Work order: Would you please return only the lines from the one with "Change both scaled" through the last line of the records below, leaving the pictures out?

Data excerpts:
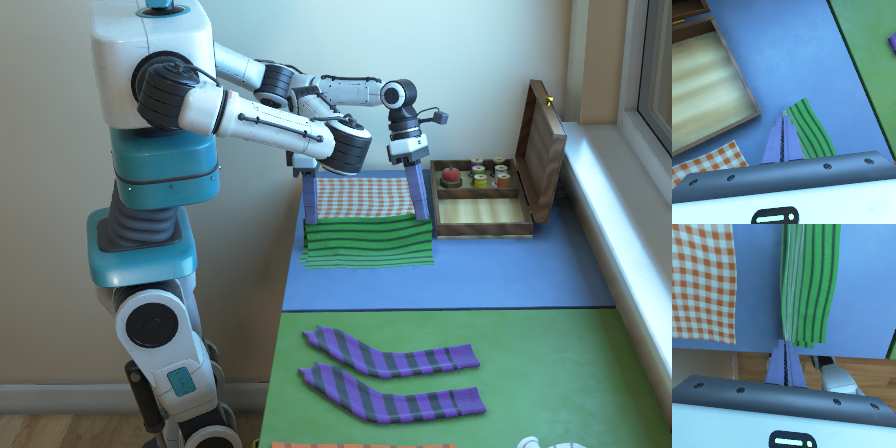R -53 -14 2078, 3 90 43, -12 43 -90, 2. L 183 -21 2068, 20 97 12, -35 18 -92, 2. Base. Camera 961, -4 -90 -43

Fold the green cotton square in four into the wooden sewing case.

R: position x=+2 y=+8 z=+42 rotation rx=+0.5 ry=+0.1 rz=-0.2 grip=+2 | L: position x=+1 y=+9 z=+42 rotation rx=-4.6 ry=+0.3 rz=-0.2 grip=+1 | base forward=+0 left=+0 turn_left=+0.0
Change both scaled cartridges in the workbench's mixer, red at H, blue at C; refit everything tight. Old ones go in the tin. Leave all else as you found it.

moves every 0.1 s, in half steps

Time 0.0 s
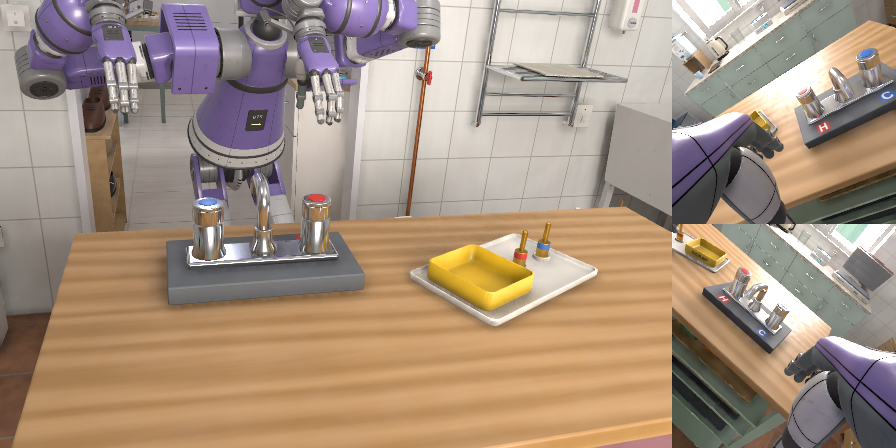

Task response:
Change both scaled cartridges in the workbench's mixer, red at H, blue at C; refit everything tight. Old ones go in the tin. Leave all else as you found it.

moves every 0.1 s, in half steps

Time 0.0 s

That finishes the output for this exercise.